The amount of time required to play a packet can be determined using a clock signal, for example, a computer system or audio sub-system clock signal. Using the amount of time required for playback of a packet, a timing relationship between the audio input and audio output can be determined using time stamps. If, for example, the packet playback length is 60 ms for a particular audio output sub-system and the time stamps differ by more or less than 60 ms, output is not synchronized with the input. If the time stamps differ by less than 60 ms, the output device is outputting the digital audio data slower than the input device is generating digital audio data. If the time stamps differ by more than 60 ms, the output device is outputting digital audio data faster than the input device is generating digital audio data.

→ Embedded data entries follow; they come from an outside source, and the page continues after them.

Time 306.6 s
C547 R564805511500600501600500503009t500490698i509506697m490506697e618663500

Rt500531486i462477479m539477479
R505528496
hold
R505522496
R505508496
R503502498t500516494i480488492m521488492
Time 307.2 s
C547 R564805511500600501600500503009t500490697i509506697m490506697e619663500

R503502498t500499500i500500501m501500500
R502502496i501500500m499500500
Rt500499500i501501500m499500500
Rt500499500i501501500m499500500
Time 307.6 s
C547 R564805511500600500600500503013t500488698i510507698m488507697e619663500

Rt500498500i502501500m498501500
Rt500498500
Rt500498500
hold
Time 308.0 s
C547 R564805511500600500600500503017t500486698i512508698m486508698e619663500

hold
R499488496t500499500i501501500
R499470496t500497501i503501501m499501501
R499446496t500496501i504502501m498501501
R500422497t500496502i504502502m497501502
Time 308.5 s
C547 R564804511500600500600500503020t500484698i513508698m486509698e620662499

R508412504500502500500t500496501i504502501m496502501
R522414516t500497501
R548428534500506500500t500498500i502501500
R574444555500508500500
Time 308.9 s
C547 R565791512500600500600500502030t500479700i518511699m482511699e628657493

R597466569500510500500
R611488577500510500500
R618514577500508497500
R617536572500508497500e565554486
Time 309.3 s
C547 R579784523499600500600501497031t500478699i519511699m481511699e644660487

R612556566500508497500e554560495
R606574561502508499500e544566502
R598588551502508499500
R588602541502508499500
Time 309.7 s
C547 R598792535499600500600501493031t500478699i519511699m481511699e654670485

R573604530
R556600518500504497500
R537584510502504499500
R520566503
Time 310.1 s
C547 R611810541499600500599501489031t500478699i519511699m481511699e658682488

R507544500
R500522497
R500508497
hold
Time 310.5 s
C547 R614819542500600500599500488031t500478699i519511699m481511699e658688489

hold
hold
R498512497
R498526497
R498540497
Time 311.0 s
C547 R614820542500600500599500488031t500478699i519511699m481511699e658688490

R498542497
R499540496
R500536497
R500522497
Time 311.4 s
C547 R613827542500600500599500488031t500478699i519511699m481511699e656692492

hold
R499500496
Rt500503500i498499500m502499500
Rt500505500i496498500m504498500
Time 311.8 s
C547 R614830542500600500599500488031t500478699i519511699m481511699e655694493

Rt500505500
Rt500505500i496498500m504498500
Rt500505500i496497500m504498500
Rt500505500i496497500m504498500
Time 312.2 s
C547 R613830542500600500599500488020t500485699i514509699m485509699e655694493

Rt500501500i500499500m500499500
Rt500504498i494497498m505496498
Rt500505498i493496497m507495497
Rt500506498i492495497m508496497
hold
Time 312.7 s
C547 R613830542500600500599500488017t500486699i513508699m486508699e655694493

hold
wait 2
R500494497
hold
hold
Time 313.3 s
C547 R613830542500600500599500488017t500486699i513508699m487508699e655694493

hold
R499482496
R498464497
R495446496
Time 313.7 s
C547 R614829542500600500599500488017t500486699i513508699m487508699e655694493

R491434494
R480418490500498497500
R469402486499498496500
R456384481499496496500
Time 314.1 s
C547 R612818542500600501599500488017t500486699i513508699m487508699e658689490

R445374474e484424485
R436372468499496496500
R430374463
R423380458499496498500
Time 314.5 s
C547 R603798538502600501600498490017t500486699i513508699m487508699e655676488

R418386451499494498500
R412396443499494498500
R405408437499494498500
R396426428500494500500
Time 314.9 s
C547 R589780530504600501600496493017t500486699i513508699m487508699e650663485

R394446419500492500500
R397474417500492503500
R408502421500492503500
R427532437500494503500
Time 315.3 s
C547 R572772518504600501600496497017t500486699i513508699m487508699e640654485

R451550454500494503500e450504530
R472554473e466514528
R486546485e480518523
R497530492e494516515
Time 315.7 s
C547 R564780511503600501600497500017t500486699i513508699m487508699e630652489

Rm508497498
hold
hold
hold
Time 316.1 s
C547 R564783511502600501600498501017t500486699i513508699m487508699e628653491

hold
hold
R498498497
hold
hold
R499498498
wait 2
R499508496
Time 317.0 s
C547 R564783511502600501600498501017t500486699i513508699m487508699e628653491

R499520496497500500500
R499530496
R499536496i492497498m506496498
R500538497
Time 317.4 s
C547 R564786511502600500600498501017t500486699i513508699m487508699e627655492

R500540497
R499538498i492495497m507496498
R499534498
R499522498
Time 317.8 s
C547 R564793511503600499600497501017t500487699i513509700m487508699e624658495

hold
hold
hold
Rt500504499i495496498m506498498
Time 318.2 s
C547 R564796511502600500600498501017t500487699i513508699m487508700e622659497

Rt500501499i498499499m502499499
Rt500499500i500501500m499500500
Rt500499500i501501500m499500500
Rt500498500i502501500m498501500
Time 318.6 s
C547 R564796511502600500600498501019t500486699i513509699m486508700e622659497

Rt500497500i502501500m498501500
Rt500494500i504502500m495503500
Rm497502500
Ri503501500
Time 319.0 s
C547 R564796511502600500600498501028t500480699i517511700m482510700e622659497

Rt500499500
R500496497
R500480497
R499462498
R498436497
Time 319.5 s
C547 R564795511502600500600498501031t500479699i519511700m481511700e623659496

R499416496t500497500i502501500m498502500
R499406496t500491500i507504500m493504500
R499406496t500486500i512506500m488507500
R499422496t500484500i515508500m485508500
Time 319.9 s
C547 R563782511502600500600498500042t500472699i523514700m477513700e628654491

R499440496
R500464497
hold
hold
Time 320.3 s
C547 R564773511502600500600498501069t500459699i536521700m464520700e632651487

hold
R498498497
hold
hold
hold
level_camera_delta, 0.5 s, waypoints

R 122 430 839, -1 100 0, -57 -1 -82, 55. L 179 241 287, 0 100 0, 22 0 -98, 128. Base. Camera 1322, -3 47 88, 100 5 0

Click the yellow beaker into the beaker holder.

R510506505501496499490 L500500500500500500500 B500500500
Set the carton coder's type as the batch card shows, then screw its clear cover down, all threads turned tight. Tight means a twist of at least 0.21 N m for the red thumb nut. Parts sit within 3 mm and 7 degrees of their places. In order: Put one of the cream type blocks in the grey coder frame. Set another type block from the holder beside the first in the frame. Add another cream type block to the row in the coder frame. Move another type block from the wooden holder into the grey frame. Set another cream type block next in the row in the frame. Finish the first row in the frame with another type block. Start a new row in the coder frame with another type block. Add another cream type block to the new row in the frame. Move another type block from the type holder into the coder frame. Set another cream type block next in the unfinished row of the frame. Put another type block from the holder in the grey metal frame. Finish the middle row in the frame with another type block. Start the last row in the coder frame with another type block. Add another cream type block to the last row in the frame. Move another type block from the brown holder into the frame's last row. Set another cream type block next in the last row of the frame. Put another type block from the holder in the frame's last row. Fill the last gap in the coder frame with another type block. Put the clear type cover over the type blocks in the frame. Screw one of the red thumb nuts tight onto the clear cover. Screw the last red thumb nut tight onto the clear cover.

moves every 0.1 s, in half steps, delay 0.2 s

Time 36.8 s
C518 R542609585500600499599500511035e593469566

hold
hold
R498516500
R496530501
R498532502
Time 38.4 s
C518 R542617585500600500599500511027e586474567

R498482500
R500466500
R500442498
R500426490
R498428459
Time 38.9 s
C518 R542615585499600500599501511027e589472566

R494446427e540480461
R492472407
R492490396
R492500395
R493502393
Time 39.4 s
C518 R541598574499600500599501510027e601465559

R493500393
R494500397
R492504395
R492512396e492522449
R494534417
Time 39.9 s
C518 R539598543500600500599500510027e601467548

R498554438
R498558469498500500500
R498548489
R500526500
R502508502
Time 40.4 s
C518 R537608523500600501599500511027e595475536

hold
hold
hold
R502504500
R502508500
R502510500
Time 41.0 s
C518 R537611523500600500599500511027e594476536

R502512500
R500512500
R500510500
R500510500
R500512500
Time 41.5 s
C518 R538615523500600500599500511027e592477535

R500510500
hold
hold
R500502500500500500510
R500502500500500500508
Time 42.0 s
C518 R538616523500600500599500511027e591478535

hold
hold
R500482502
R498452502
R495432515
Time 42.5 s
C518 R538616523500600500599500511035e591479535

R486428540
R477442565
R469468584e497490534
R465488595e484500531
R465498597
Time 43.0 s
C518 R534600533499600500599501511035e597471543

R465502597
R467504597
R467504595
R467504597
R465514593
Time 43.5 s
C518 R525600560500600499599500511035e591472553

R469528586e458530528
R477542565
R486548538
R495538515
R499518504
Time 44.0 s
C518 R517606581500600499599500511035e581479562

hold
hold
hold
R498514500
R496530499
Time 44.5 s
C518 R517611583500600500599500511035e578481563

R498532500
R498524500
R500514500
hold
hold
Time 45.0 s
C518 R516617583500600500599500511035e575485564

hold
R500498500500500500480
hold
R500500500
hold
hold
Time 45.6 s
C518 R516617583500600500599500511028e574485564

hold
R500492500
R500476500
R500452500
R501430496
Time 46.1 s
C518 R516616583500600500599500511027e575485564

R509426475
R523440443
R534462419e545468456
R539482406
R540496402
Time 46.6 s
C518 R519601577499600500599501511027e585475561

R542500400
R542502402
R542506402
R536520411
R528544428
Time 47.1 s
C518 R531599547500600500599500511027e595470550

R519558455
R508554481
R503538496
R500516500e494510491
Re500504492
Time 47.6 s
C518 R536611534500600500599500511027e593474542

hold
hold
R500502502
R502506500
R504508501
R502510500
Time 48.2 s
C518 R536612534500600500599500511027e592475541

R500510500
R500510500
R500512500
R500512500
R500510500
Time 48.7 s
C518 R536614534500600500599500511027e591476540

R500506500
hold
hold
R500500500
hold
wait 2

In order to compensate for the timing differences, the output device detects natural silence in the audio stream and modifies the time duration of the silence as necessary. If the output device is outputting digital audio slower than the input device is generating digital audio data, periods of silence can be shortened. If the output device is outputting digital audio faster than the input device is generating digital audio data, periods of silence can be lengthened.
In one embodiment, a time averaged signal strength is used to determine periods of silence; however, other techniques can also be used. If a time averaged signal strength falls below a predetermined threshold, the corresponding signal is considered to be silence. Silence can be the result of pauses between spoken sentences, for example.
In one embodiment, the present invention uses a floating threshold value to determine silence. The threshold can be adjusted in response to background noise at the audio input to provide more accurate silence detection than for a non-floating threshold. When the time averaged signal strength drops below the threshold the silence is detected. One embodiment of silence detection is described in greater detail in “Digital Cellular Telecommunications System; Voice Activity Detection (VAD), published by the European Telecommunications Standards Institute (ETSI) in October of 1996, reference RE/SMG-020632PR2.
FIG. 3 is a flow diagram for digital audio compensation according to one embodiment of the present invention. The timing compensation described with respect to FIG. 3 assumes that digital audio data is communicated between devices via a packet-switched network; however, the principles described with respect to FIG. 3 can also be used to compensate for input and output differences for data communicated via a network in another manner as well as data communicated within a single device.
An audio packet is received at 300. For the description of FIG. 3 blocks of data are described in terms of packets; however, other blocks of data can also be used as described with respect to FIG. 3. In one embodiment, audio packets are encoded according to User Datagram Protocol (UDP) described in Internet Engineering Task Force (IETF) Request for Comments 768 and published Aug. 28, 1980. UDP used in connection with Internet Protocol (IP), referred to as UDP/IP, provides an unreliable network connection. In other words, UDP does not provide dividing data into packets, reassembling, sequencing, guaranteed delivery of the packets.
In one embodiment, Real-time Transport Protocol (RTP) is used to divide digital audio and/or video data into packets and communicate the packets between computer systems. RTP is described in IETF Request for Comments 1889. In an alternative embodiment Transmission Control Protocol (TCP) along with IP, referred to a TCP/IP can be used to reliably transmit data; however, TCP/IP requires more processing overhead than UDP/IP using RTP.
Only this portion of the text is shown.